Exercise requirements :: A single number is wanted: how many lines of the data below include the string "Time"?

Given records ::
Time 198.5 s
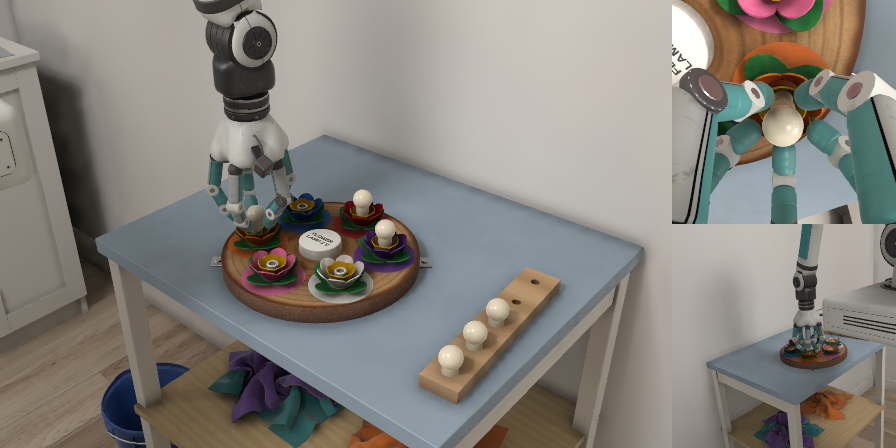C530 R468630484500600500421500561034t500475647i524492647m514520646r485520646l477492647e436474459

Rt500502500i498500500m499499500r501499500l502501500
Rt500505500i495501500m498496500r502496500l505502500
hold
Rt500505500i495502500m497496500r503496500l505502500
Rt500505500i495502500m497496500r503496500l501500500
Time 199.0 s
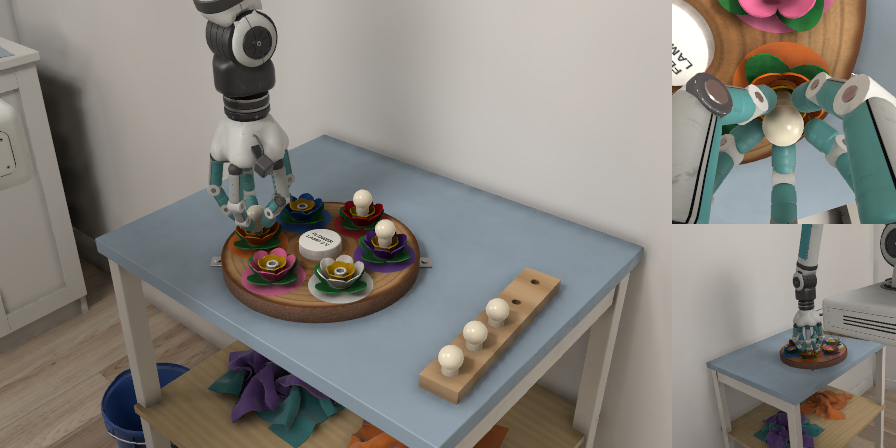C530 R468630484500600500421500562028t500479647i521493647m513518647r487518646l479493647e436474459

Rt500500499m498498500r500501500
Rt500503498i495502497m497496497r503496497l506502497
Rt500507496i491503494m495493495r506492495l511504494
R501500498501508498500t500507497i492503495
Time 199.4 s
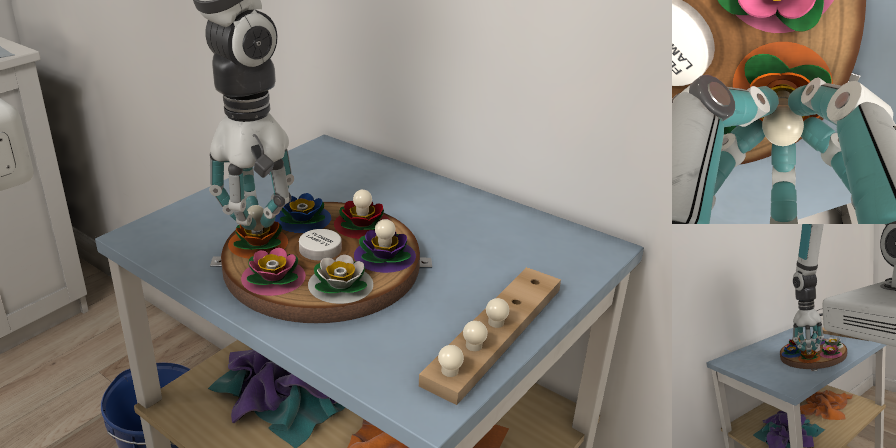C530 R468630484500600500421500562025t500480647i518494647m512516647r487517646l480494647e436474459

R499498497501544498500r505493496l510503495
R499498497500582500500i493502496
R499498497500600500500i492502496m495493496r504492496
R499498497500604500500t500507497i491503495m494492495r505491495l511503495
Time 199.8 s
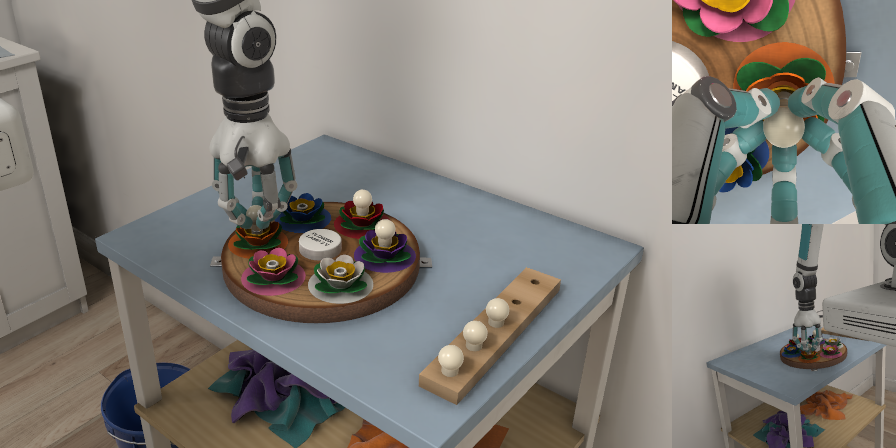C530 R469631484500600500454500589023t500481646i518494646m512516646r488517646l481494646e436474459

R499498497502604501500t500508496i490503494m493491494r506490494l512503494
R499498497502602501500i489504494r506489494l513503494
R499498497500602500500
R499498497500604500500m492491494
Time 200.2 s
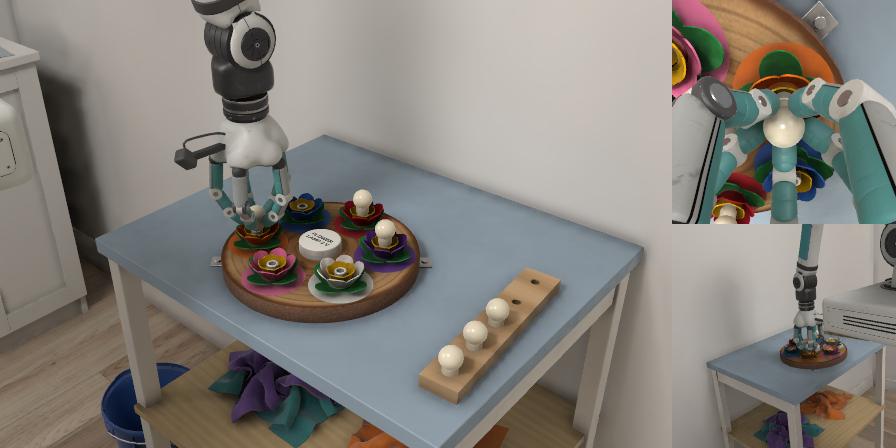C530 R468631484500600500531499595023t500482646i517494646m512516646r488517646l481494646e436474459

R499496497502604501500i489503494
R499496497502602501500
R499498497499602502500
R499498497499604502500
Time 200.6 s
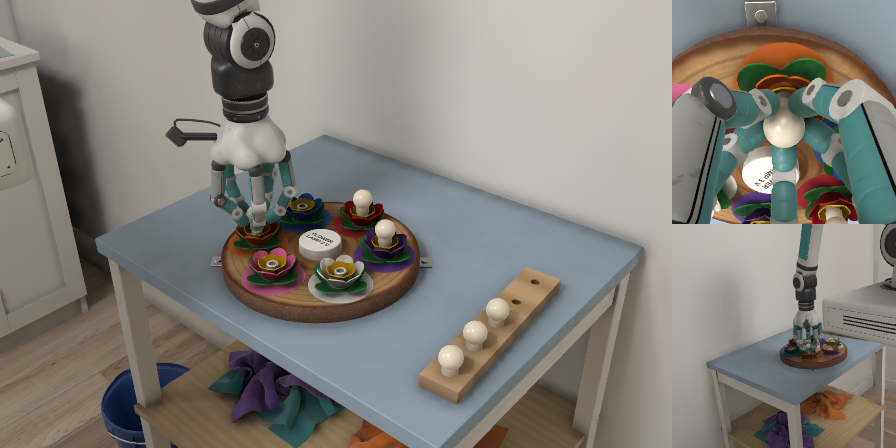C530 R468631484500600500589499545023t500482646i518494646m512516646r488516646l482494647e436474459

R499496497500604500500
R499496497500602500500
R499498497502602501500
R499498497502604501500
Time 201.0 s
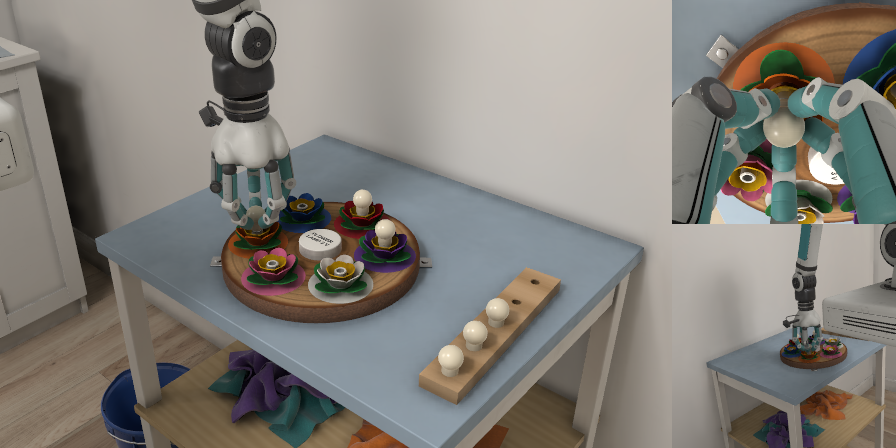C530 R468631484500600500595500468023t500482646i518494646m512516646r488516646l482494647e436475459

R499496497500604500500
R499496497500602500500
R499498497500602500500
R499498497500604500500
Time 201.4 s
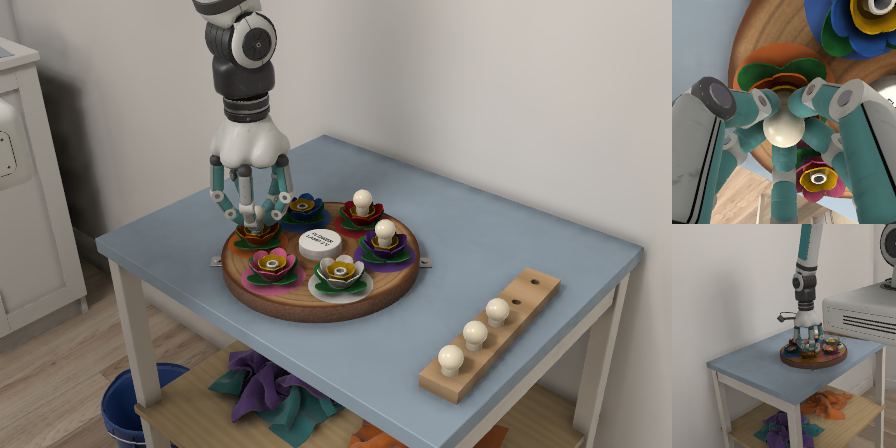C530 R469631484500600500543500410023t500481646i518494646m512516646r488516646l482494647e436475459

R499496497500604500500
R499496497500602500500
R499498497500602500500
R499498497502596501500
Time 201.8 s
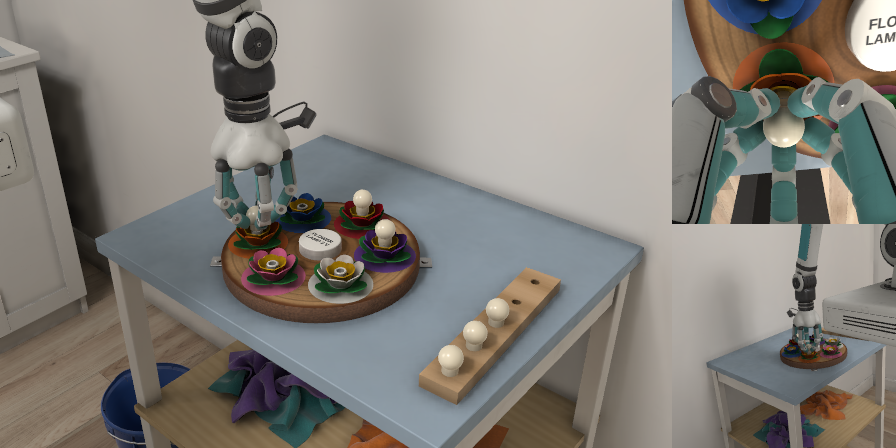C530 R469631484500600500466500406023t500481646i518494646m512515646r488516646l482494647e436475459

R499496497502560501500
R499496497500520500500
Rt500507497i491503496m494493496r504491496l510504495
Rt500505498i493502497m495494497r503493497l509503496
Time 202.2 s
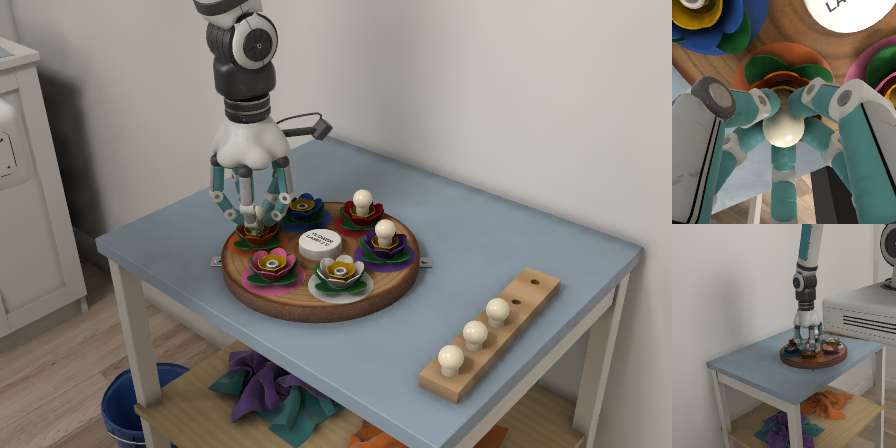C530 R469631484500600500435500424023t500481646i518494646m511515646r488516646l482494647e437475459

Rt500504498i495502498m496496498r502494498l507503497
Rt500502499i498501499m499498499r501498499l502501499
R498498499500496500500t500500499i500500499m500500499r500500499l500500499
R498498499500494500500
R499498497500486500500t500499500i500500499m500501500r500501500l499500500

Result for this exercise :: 10